Friday, October 9, 2009

From Brent Cunningham

DATE: Oct 9, 2009

Hi, Joe,

In what sense can you read a statement like "there is no climate crisis" (from the film's website, underlined) as being "agnostic about whether and to what degree humans are causing climate change"?

In what sense is "CO2 has little effect on planetary temperatures" (same source) not a pre-judging of the scientific data by people unqualified to make such judgments? In what sense is such a statement merely a "whiff" of skepticism and not an absolute yet unsubstantiated conclusion?

In what sense is "ice is the enemy of life" (the very first statement the filmmakers put in the trailer that they approve of!) grounded in a sane discourse about climate change, and not itself a hysterical piece of pseudo-logic?

I'm sorry, Joe, I don't accept this really is somehow about religious zealotry on my part. I don't feel at all hysterical, and I'd like to know where my rhetoric crossed that line for you. It wasn't easy to say what I said, and I did a lot of research on the film and filmmakers beforehand, listened to some of their online debates/interviews, watched the trailer six or seven times, and read through most of their site. I'm sorry I failed to locate the names of the contributors despite a lot of hours the site. Otherwise, I stand by what I said: unless the film is a totally different animal from their trailer and their website, your friends have made a film that is irresponsible and illegitimate--quite beyond their economic and social views which I happen to disagree with too.

Can we take one of the few quantitative moments from the trailer and just look at it?

Adam Rose says:

"you're talking about 7 million jobs in the united states" [i.e. jobs being lost because of some unspecified environmental regulations presumably connected to cap-and-trade & which haven't actually been proposed yet]

the film cuts to:

terrifying images of factories going into negative filmic space (evocative of nuclear blasts), windswept negatively-filmed streets (again evocative of devestated nuclear landscapes), and finally (in case you're an idiot and missed the point): some random flames evocative of some hell or other.

Patrick Moore is meanwhile saying:

"that [i.e. losing those 7 million jobs in the US] would bring civilation crashing down to its knees, and hundreds of billions of people would die"

(btw I listened to this many times over, since there aren't hundreds of BILLIONS of people on earth and never have been even if you count everyone who ever lived, but I'm quite sure he says billions not millions!)

This whole tiny arc is intellectually dishonest in every conceivable way.

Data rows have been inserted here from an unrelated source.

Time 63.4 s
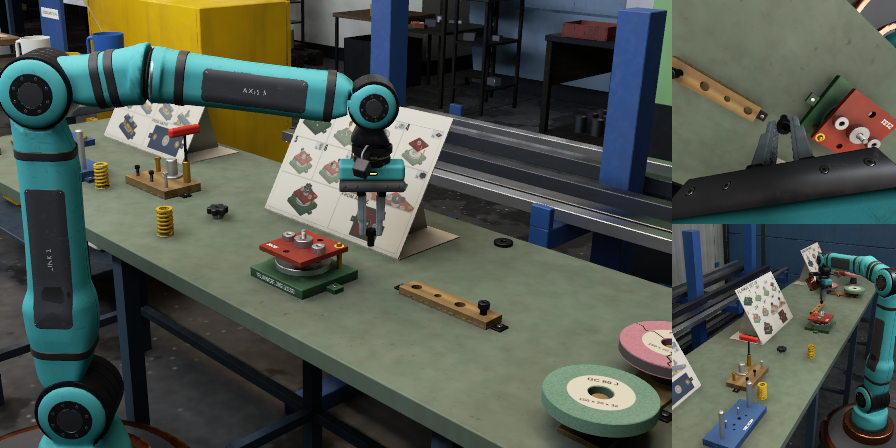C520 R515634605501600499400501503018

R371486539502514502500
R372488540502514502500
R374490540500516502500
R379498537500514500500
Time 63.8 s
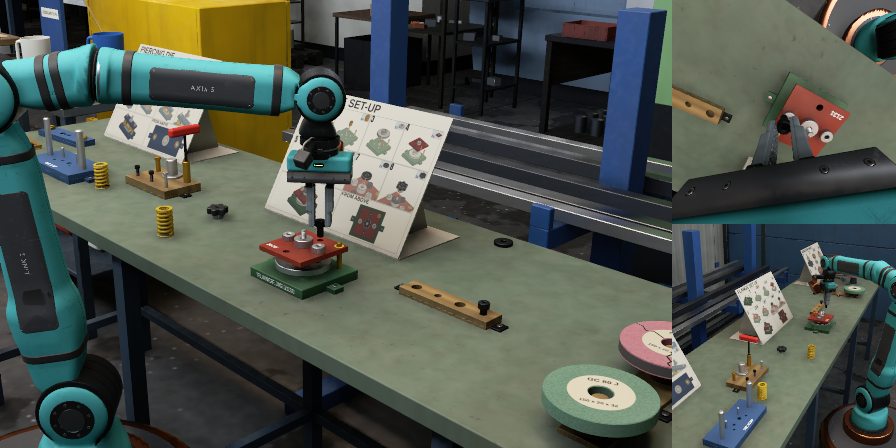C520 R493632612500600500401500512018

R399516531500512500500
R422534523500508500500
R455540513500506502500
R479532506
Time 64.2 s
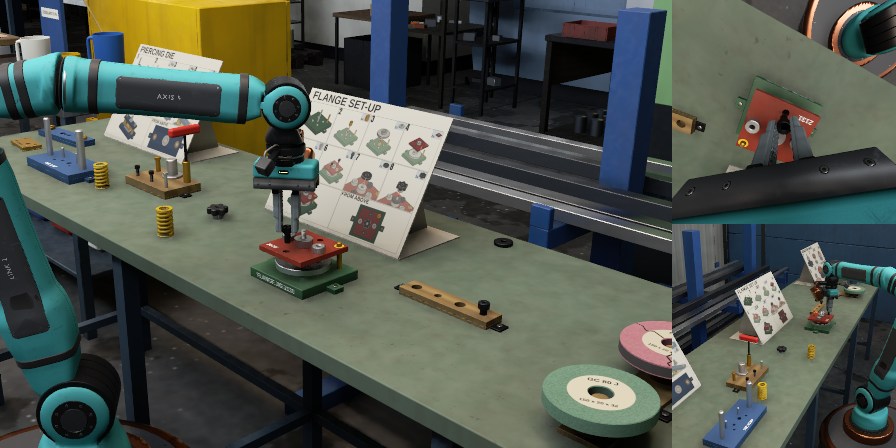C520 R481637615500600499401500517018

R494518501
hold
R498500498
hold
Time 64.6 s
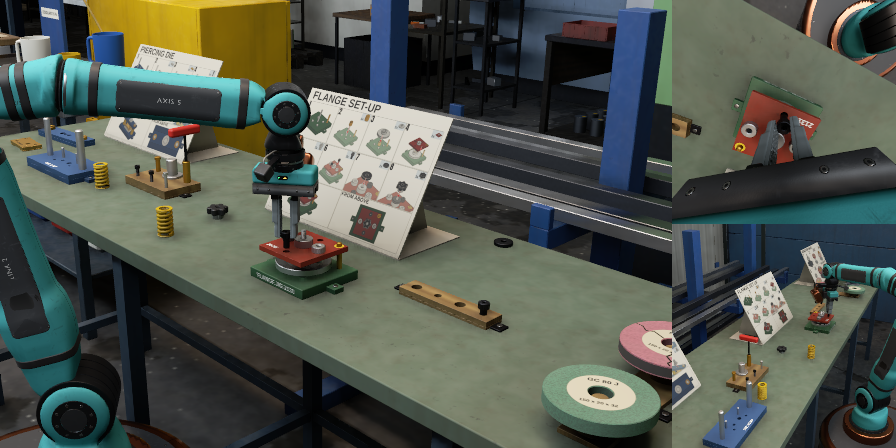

In fact, since the film was shot in 2008, the US has shed 7.2 million jobs, so I guess we're already burning in those flames, and those hundreds of billions of deaths have already taken place...except it was LACK of regulation, of Wall Street fiscal products, that brought civilization crashing down to its knees.

Let me be clear: I'm not especially comfortable having a politician like Al Gore be the face of climate science either, and I think there's room for lots of critique of him, but at least he footnotes and quotes rigorous studies and does some actual research and sticks to the topic. Your friends are overtly bundling scientific debate about climate change with hotbutton social issues like raising taxes and restructuring the industrial economy and malaria.


You seem to think it's a good thing this film has twenty-five enemies, from Rachel Carson to Obama's health care plan to "nanny state socialism." That's NOT a good thing for a film that purports to be about a scientific debate and is aggressively marketing itself as a film with something to say about climate change. Again, I'm not the one saying the film is taking a firm and aggressive position on climate change, that's what the film's publicity and web site says!

We can argue all day about social policies, and about the economic impact of eco-friendly laws and policies. We can argue about what actually helps the poor be healthy and happy (coal mines!, right?), and we can disagree, as I know we do, about basic economic models. I'd even like to think we could do that all fairly respectfully. I don't know that such debates are productive of much, but they're at least legitimate. But what is illegitimate here is the claim this film has a contribution to make to a scientific debate when it actually doesn't. It's so shrill it's not even a useful or skeptical corrective to Gore. Rather it's ham-handed social activism and rightwing propaganda *masquerading* as having scientific concerns. If Michael Moore made an eco-picture, even though I'd likely agree with most of the basic social views it would advance, I promise I'd condemn it as illegitimately injecting ideology and emotional manipulation into a largely scientific debate too.

Still, I'll watch it if you want me to. And you can watch Capitalism, A Love Story. Then we can meet back here and say how our views haven't changed at all, ok?